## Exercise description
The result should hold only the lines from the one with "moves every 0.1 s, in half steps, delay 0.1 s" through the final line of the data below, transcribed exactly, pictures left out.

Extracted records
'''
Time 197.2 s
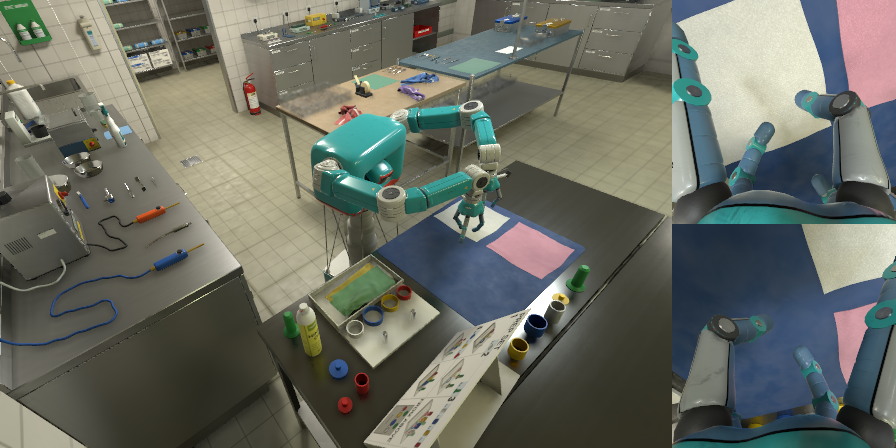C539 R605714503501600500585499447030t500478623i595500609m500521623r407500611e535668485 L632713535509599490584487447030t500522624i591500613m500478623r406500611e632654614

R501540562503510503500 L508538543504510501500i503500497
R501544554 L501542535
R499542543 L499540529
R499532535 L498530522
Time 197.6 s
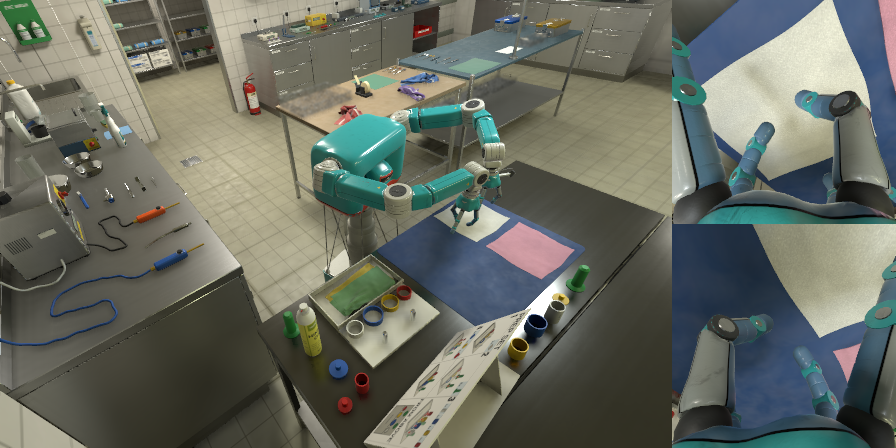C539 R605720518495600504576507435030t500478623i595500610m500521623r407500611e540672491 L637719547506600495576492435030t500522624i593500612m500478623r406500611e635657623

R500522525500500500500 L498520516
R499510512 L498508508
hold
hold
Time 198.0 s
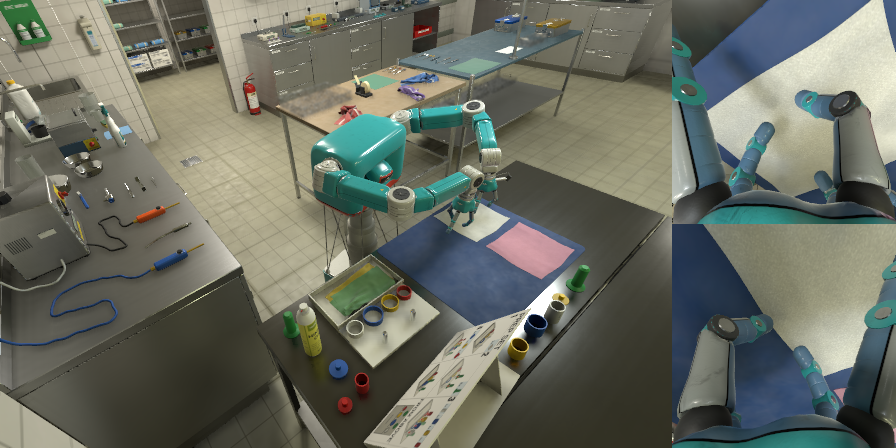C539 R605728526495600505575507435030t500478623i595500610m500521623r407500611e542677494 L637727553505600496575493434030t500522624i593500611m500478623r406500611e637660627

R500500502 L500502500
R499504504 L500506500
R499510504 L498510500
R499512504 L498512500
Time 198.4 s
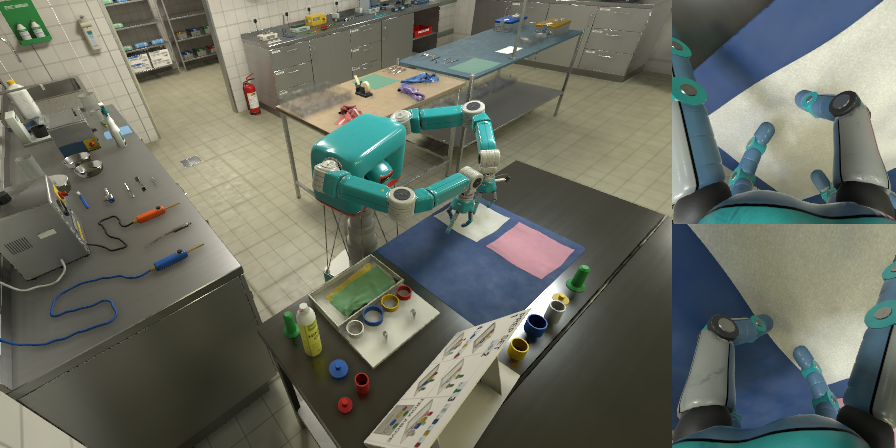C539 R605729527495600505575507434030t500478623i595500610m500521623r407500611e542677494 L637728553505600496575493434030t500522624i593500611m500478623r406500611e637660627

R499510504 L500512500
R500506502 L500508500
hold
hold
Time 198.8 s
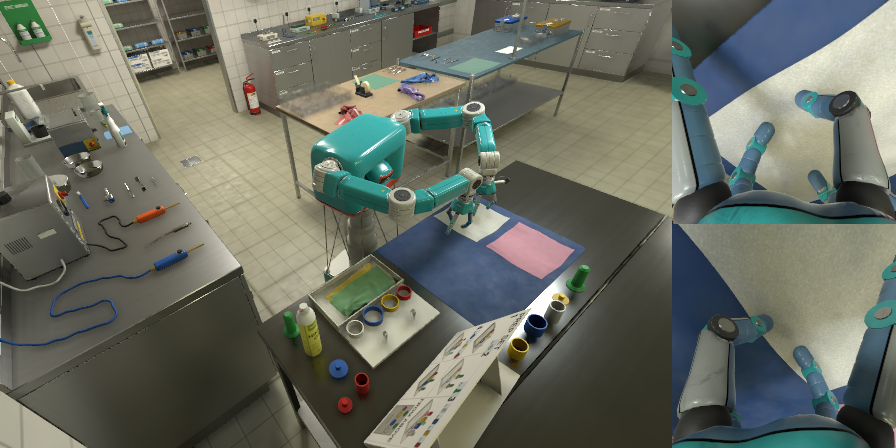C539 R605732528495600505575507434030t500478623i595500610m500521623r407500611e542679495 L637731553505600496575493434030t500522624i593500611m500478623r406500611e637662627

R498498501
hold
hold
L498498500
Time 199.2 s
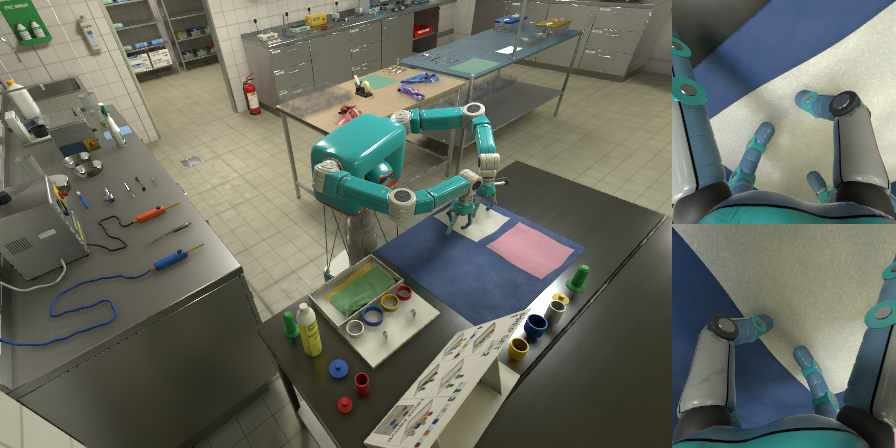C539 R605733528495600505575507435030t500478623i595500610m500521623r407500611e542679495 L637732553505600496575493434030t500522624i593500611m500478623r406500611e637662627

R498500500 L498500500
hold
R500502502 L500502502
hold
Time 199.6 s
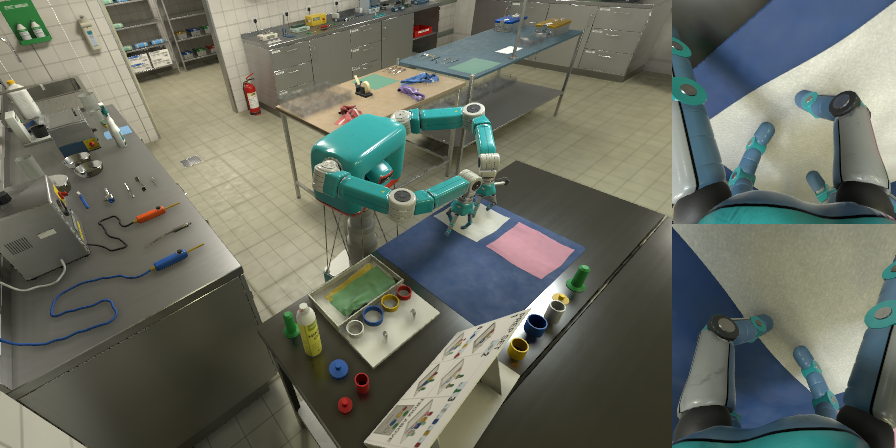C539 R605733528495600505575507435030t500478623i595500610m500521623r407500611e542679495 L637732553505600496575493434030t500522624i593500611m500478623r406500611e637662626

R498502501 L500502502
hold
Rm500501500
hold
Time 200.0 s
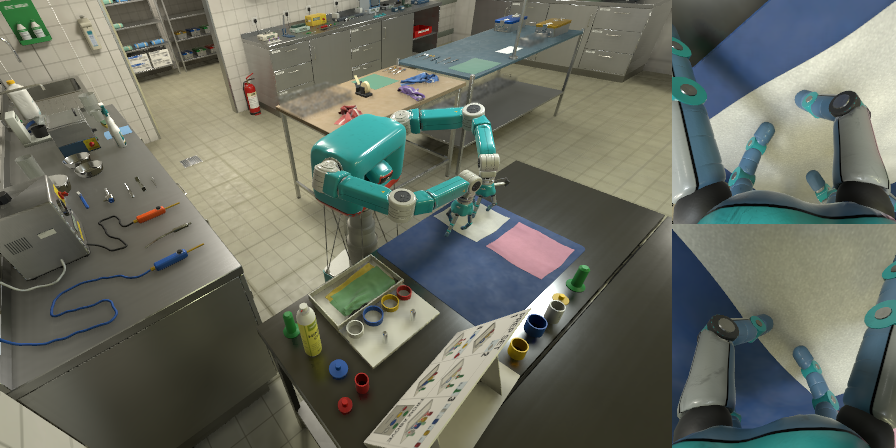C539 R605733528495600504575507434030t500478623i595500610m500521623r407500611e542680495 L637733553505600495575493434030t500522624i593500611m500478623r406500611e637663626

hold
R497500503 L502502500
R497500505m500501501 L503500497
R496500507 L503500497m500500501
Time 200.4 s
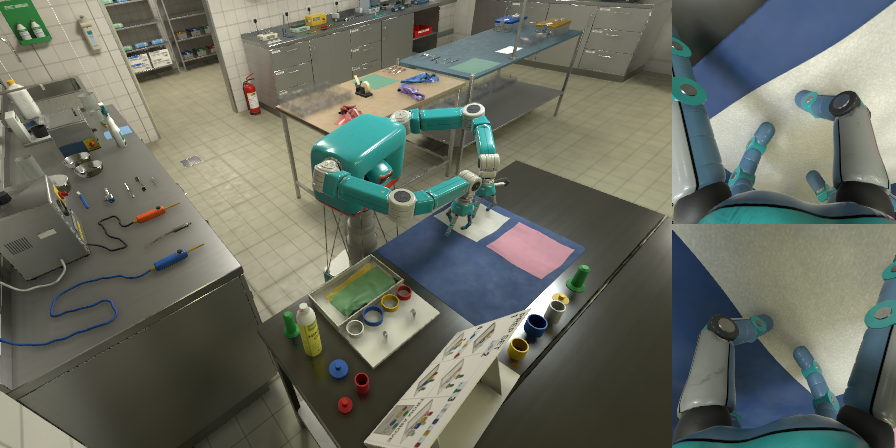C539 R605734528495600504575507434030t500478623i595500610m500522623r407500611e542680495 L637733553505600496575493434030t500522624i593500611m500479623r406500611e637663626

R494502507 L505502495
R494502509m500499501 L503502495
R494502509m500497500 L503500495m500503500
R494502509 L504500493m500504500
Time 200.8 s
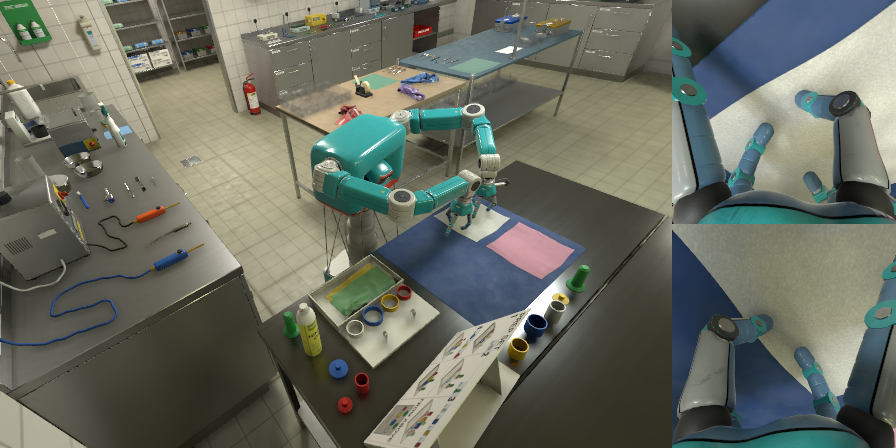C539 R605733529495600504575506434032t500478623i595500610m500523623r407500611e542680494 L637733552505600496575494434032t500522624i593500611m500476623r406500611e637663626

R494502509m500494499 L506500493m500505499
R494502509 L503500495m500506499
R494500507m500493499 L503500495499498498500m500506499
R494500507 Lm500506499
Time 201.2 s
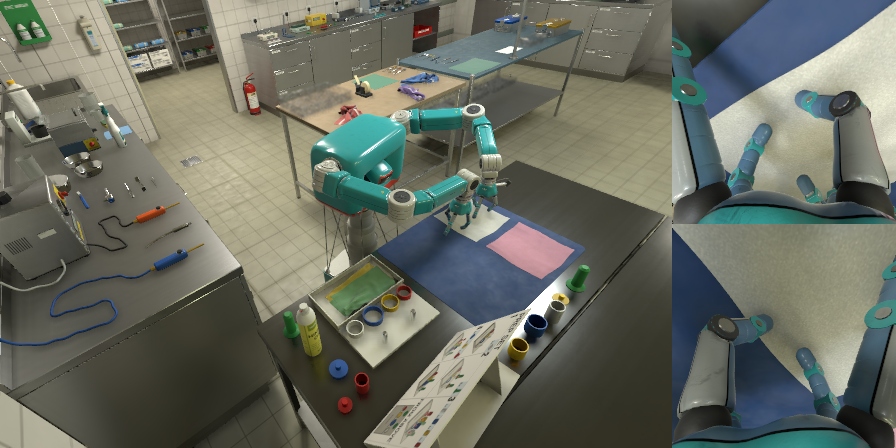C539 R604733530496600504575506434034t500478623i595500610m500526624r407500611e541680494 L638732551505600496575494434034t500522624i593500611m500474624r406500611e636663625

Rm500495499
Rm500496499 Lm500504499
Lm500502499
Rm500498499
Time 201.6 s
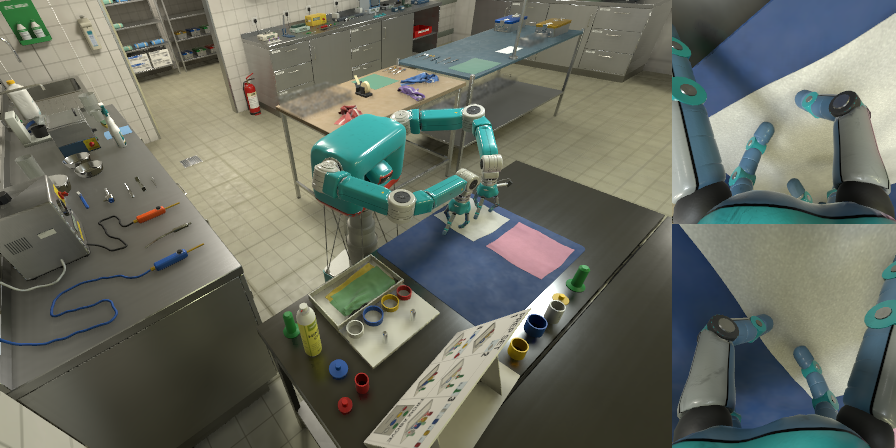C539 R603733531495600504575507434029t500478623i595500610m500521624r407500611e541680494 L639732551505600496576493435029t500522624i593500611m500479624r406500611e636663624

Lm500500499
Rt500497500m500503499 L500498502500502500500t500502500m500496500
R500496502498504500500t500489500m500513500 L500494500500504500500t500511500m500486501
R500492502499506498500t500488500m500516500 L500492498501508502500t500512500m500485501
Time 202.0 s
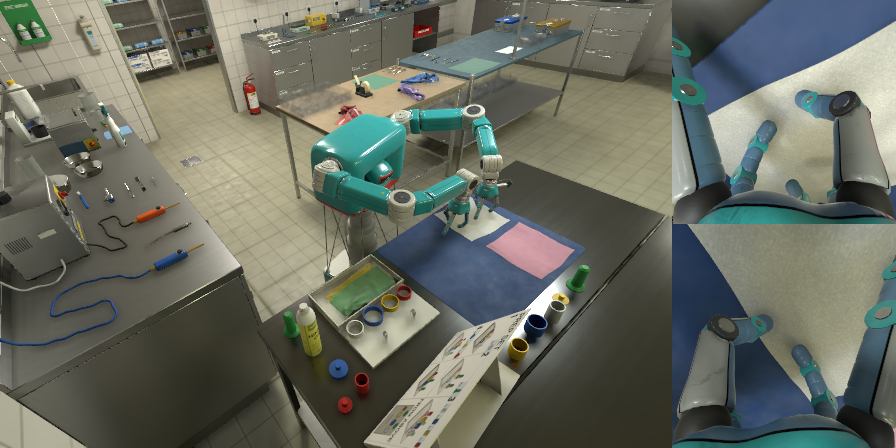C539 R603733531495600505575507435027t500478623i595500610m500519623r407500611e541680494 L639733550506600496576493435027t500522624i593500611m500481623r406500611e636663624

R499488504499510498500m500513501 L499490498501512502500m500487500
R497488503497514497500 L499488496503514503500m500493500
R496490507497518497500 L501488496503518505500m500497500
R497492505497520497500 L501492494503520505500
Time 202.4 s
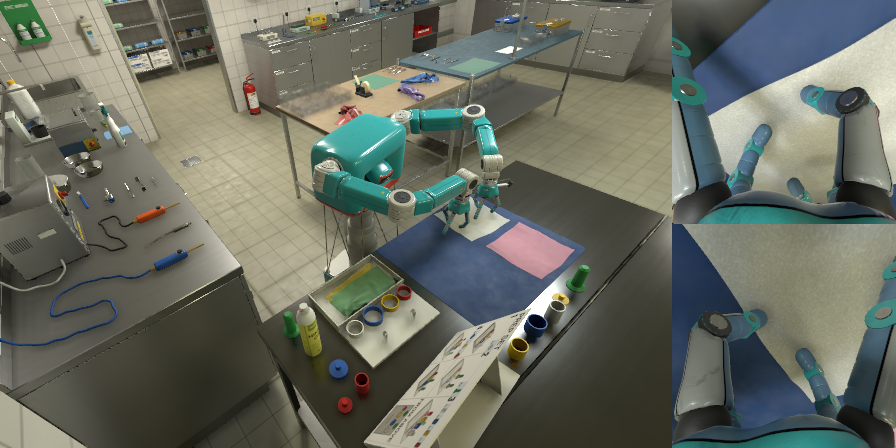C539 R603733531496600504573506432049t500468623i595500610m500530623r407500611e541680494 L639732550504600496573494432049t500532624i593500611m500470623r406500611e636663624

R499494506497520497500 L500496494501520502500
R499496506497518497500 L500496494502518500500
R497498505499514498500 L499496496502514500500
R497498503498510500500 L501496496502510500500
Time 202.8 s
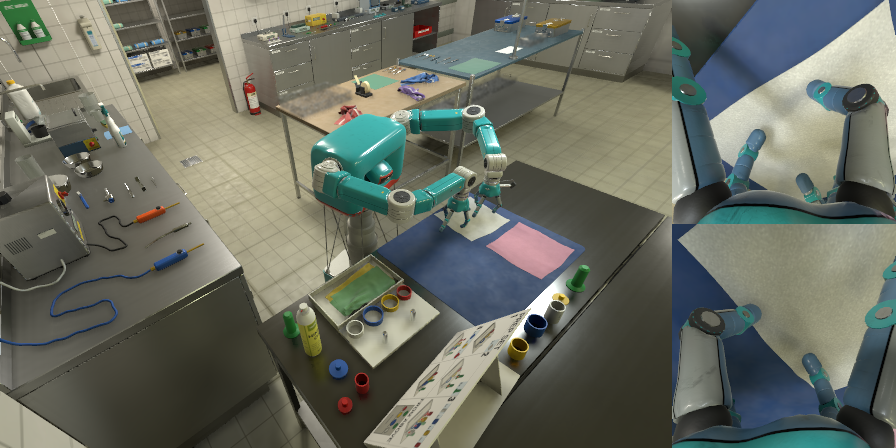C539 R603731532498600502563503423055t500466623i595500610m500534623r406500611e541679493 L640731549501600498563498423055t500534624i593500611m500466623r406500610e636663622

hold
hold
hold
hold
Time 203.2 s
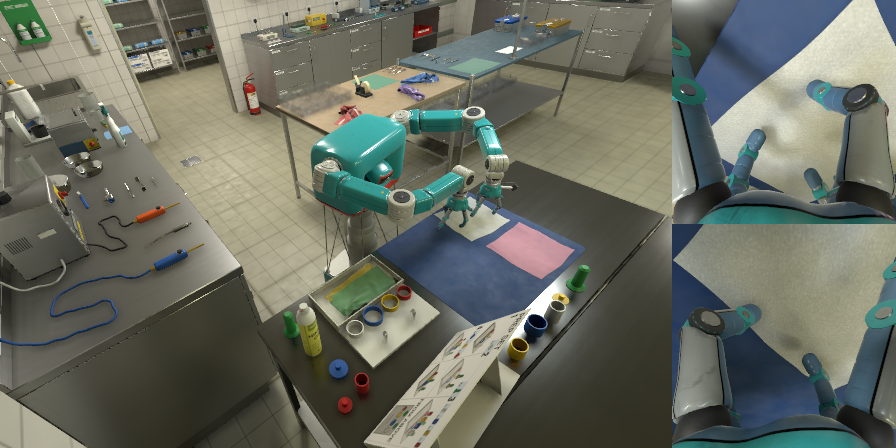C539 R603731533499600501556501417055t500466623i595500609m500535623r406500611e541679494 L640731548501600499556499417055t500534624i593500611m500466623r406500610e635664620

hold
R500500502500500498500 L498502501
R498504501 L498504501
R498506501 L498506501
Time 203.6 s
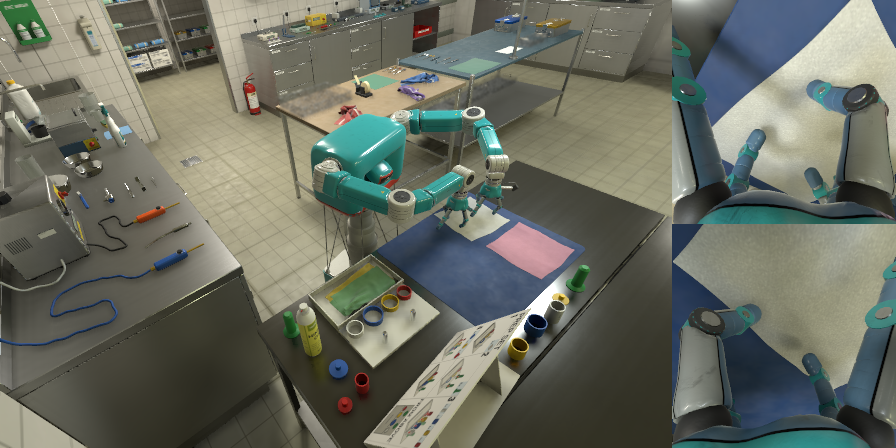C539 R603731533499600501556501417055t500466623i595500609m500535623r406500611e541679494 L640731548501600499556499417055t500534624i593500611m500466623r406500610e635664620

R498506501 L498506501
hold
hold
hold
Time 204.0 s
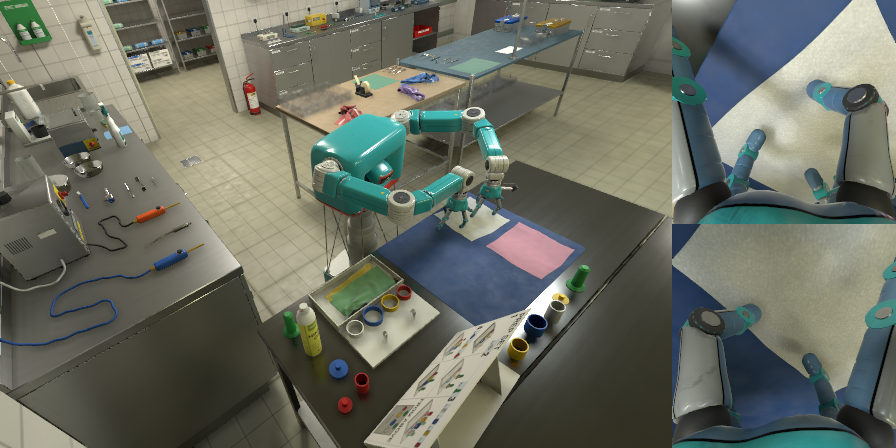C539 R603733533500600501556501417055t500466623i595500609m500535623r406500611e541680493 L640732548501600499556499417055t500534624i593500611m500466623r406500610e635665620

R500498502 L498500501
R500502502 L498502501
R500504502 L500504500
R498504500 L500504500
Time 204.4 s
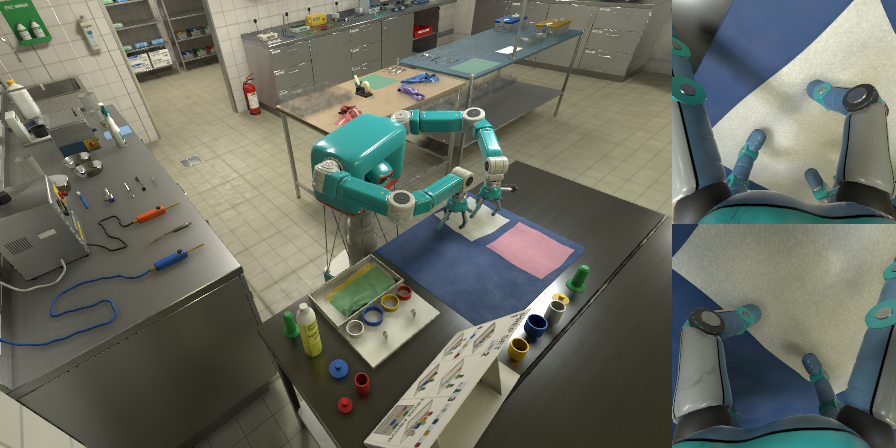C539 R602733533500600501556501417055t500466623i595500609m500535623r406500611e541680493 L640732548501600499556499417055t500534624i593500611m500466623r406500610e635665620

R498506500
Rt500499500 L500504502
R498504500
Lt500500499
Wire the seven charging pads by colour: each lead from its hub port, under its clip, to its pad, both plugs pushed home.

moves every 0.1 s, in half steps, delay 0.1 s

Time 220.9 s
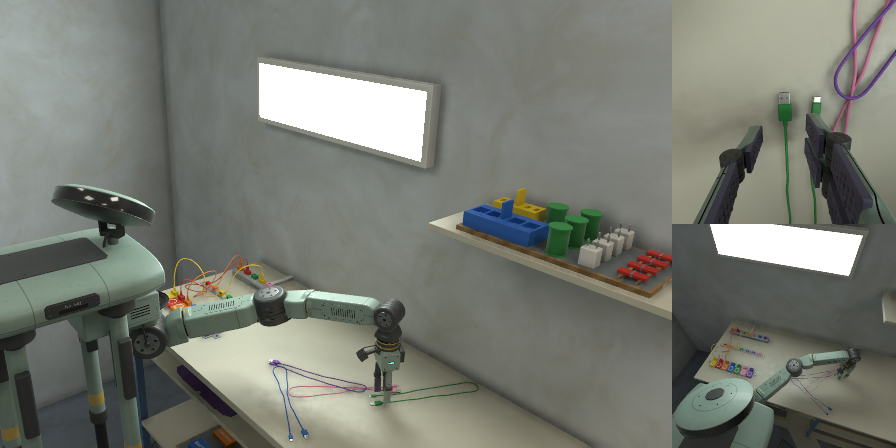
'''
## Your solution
moves every 0.1 s, in half steps, delay 0.1 s

Time 220.9 s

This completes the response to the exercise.